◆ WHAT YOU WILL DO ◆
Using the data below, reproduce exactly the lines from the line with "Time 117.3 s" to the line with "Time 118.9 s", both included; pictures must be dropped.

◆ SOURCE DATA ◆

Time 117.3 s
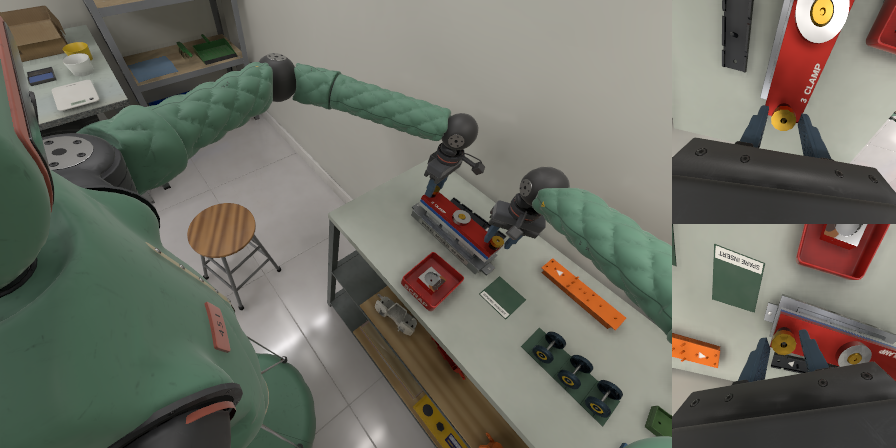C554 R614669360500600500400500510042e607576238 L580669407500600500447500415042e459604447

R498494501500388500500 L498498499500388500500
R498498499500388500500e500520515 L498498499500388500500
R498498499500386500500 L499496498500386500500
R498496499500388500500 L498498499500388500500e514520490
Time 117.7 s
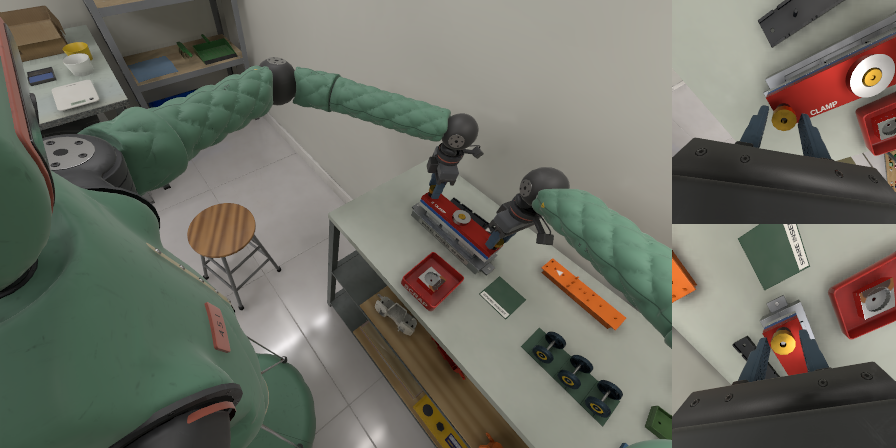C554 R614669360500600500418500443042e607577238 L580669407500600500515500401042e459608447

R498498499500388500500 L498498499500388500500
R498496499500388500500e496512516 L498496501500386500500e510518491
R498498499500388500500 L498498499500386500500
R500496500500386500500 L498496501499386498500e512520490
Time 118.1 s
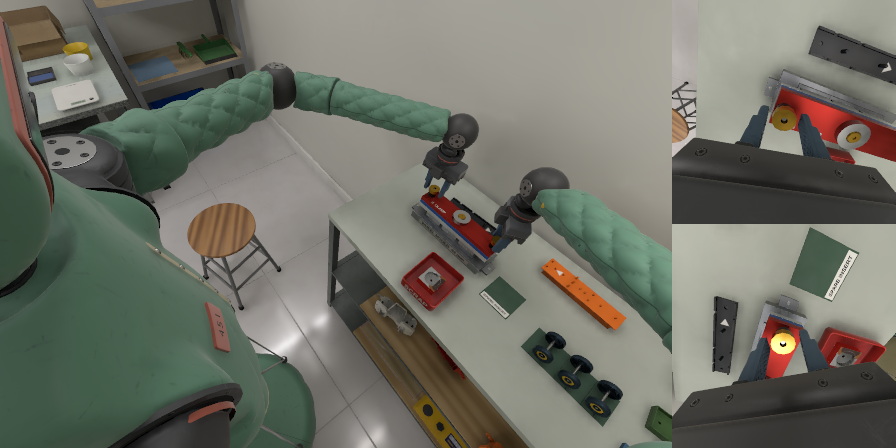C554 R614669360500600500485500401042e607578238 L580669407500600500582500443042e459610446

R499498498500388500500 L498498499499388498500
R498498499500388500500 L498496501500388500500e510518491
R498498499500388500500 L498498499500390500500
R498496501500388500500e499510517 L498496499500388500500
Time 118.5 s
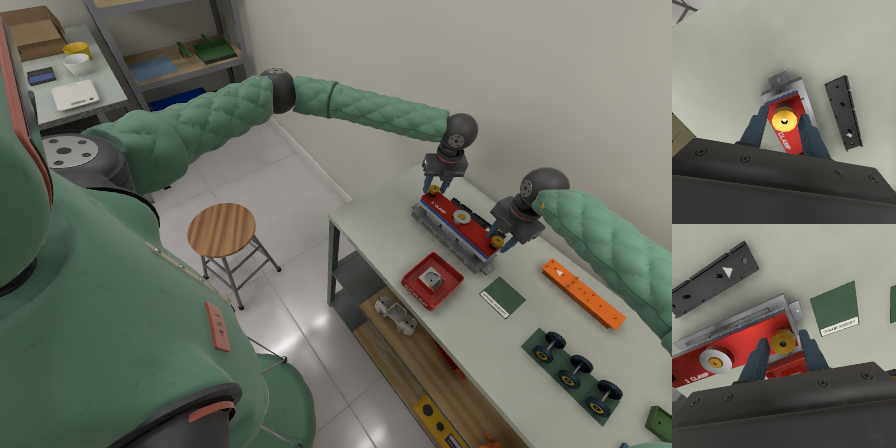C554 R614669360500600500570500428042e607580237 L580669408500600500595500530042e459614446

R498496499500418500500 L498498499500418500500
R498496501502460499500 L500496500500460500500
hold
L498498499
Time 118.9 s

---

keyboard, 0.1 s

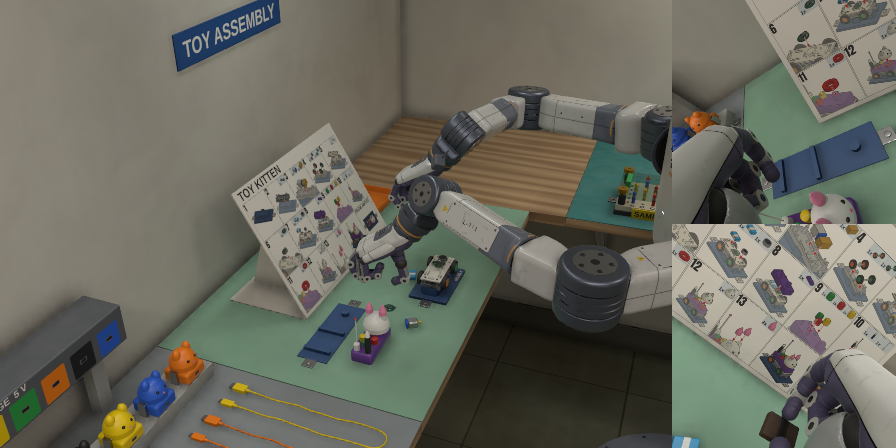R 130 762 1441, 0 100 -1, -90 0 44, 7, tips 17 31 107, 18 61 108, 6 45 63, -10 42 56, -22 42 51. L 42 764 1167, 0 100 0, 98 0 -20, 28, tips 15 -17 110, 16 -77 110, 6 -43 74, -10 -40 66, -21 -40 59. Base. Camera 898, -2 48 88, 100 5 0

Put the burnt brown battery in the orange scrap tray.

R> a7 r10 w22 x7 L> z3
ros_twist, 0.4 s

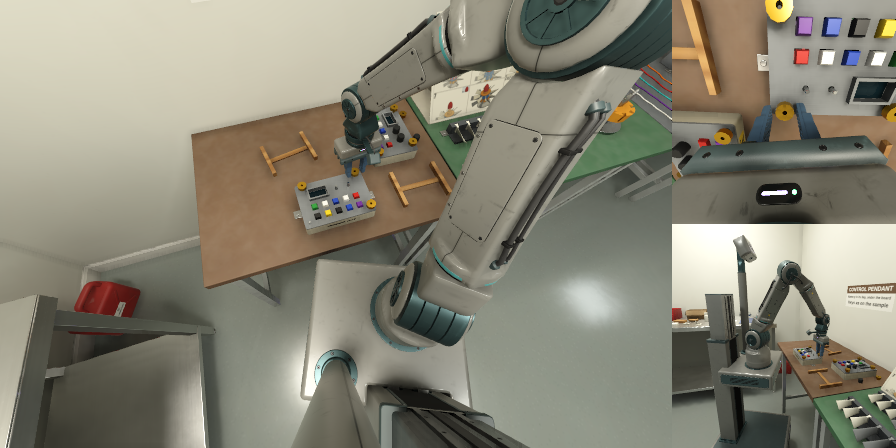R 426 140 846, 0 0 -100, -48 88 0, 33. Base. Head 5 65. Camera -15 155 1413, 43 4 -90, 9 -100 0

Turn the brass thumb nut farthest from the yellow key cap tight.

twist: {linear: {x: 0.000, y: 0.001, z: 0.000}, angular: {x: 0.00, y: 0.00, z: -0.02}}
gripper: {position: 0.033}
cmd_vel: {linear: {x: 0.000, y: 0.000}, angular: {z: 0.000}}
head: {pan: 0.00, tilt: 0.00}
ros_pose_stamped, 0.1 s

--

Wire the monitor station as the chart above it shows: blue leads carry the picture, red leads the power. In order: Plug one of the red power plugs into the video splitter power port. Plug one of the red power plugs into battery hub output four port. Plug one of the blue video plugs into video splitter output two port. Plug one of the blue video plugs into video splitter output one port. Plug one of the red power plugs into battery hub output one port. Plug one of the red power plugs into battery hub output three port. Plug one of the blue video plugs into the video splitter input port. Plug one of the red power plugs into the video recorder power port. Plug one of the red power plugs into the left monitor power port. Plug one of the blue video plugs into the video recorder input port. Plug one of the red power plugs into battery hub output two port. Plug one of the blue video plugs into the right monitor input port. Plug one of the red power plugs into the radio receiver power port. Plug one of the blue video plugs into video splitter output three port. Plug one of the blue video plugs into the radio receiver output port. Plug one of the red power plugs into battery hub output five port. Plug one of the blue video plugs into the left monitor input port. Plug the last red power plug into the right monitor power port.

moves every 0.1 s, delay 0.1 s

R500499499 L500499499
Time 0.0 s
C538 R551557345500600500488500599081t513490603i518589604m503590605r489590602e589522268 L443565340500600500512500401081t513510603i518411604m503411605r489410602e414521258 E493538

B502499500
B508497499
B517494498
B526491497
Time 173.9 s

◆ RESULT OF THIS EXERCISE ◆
Time 117.3 s
C554 R614669360500600500400500510042e607576238 L580669407500600500447500415042e459604447

R498494501500388500500 L498498499500388500500
R498498499500388500500e500520515 L498498499500388500500
R498498499500386500500 L499496498500386500500
R498496499500388500500 L498498499500388500500e514520490
Time 117.7 s
C554 R614669360500600500418500443042e607577238 L580669407500600500515500401042e459608447

R498498499500388500500 L498498499500388500500
R498496499500388500500e496512516 L498496501500386500500e510518491
R498498499500388500500 L498498499500386500500
R500496500500386500500 L498496501499386498500e512520490
Time 118.1 s
C554 R614669360500600500485500401042e607578238 L580669407500600500582500443042e459610446

R499498498500388500500 L498498499499388498500
R498498499500388500500 L498496501500388500500e510518491
R498498499500388500500 L498498499500390500500
R498496501500388500500e499510517 L498496499500388500500
Time 118.5 s
C554 R614669360500600500570500428042e607580237 L580669408500600500595500530042e459614446

R498496499500418500500 L498498499500418500500
R498496501502460499500 L500496500500460500500
hold
L498498499
Time 118.9 s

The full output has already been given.